The expedition’s base, labeled “Winter Quarters” on the map was at Cape Royds on Ross Island. The route taken was known as “The Northern Party,” which extended west from base camp across McMurdo Sound, over the seasonal sea ice, then north along the coast, before turning inland and heading for the Magnetic Pole. The routes shown encompass the areas explored or surveyed along the eastern coast of South Victoria Land, including the routes of three exploring parties- the South Magnetic Pole Party, the Erebus Party and the Western Party. There is some indication of land relief highlighted by spot heights, hachures, contours and bathymetric tint. Mawson was interested in glaciological and geological investigations, and the expedition led him to subsequently publish significant accounts of his observations of the aurora and geomagnetism.
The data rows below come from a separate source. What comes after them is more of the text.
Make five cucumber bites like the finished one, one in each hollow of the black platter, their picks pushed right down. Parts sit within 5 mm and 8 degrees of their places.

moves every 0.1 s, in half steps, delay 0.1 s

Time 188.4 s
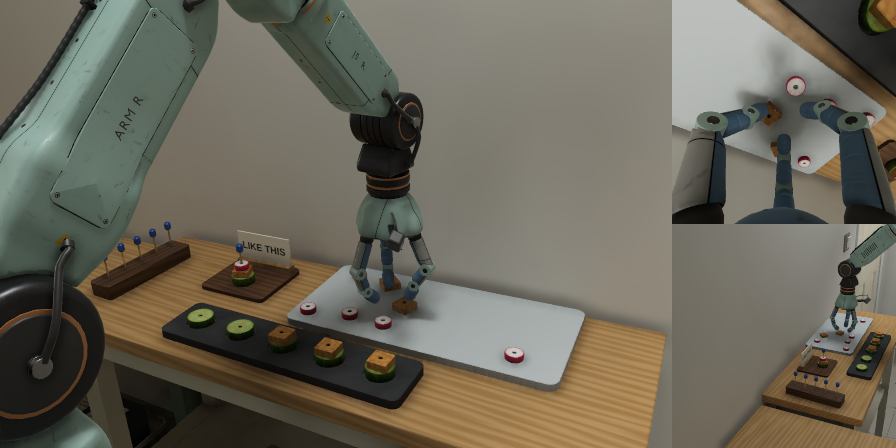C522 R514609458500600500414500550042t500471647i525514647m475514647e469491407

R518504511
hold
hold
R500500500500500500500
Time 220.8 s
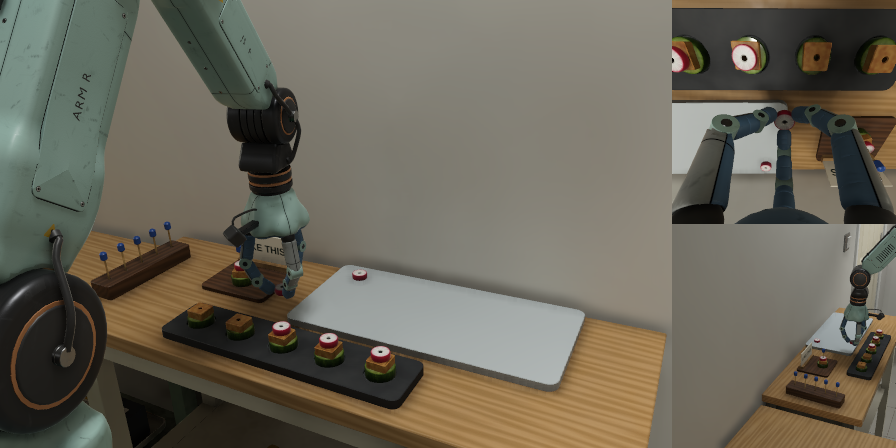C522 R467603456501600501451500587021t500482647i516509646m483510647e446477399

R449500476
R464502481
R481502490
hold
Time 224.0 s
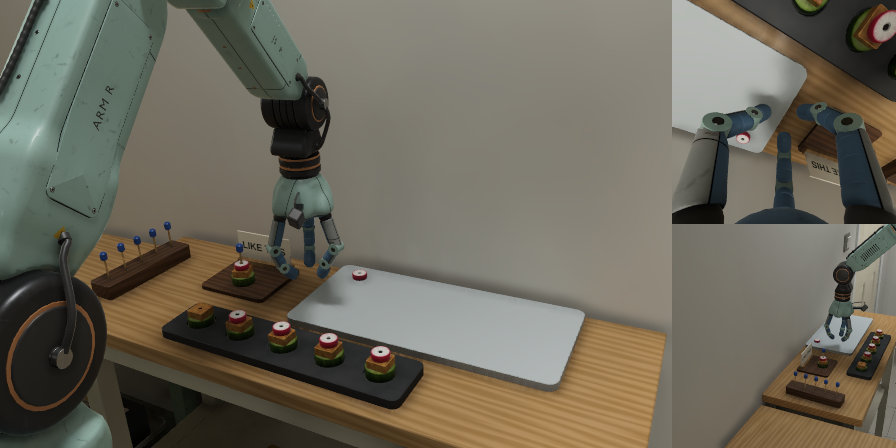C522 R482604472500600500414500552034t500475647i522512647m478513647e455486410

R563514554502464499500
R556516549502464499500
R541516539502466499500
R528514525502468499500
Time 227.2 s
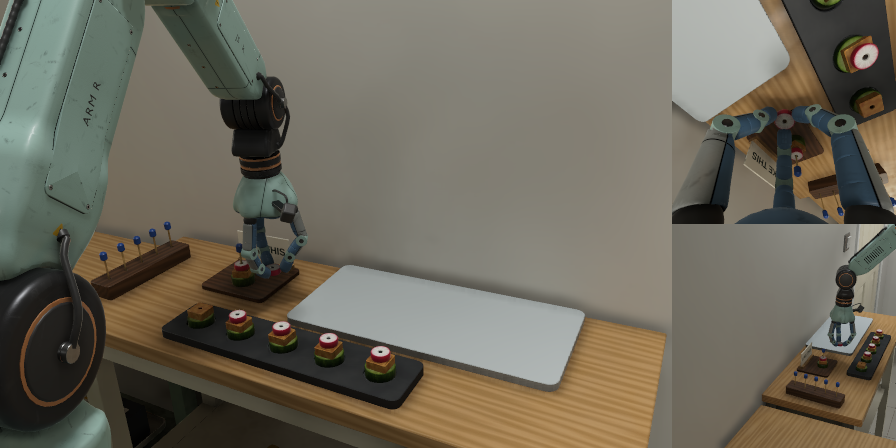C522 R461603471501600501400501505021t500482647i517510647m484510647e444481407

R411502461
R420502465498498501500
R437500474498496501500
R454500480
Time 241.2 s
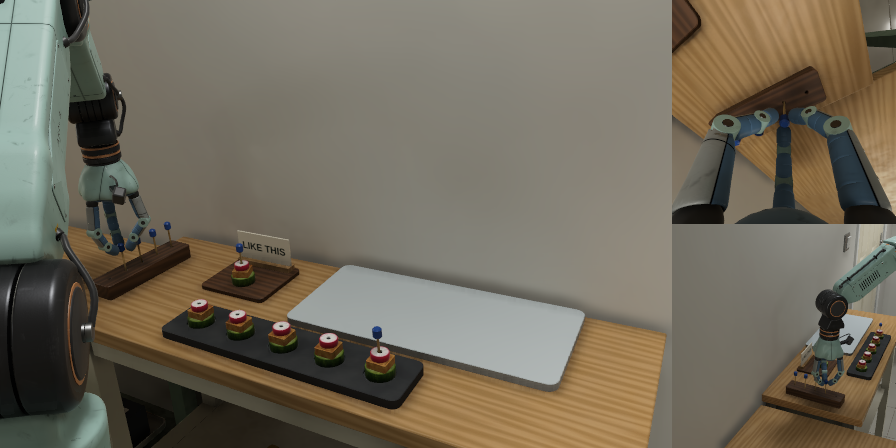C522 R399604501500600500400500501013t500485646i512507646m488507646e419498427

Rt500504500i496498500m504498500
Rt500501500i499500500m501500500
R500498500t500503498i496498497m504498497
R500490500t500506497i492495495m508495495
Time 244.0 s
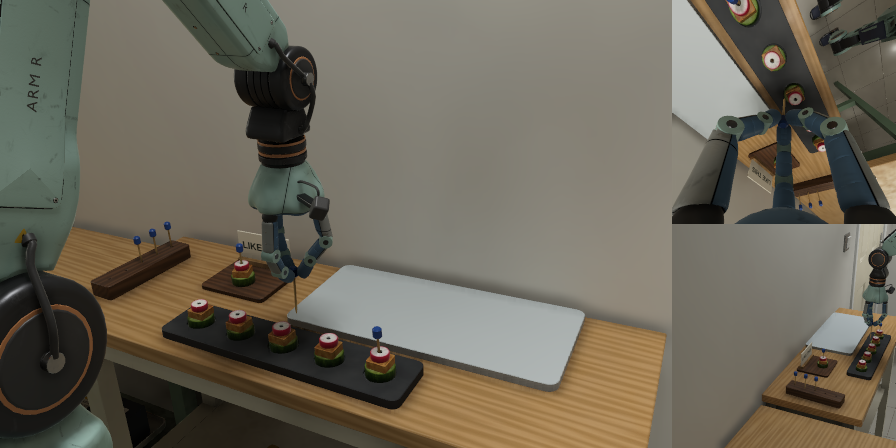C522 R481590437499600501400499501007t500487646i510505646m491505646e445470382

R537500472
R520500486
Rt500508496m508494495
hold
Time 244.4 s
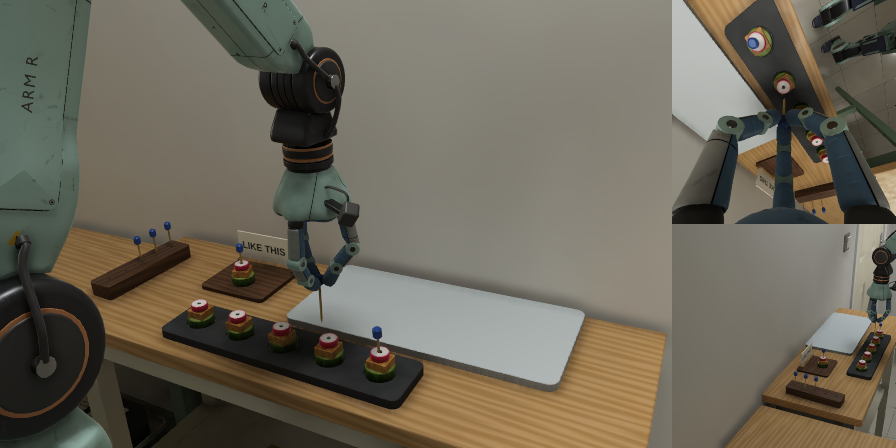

This map illustrates the limited knowledge that existed regarding the Antarctic even into the early twentieth century. Several glaciers are identified on the map, including Ferrar, Davis, Koettlitz, Mawson (on the E coast of Victoria Land and named for Douglas Mawson), Fry and Reeves. The Great Ice Barrier is now called the Ross Ice Shelf and is the largest ice shelf in the world, covering more than 480,000 sq. km. Numerous mountains are identified, with an area labeled “numerous high peaks,” bays and inlets, as well as several islands that include Ross Island, Black Island, Brown Island and White Island. The South Magnetic Polar Party, 1908-09, endured great hardship, but they made a monumental achievement by going further south than any previous expedition–within 97 geographical miles of the South Pole. This map served to build on existing information about the Arctic region with new findings and observations.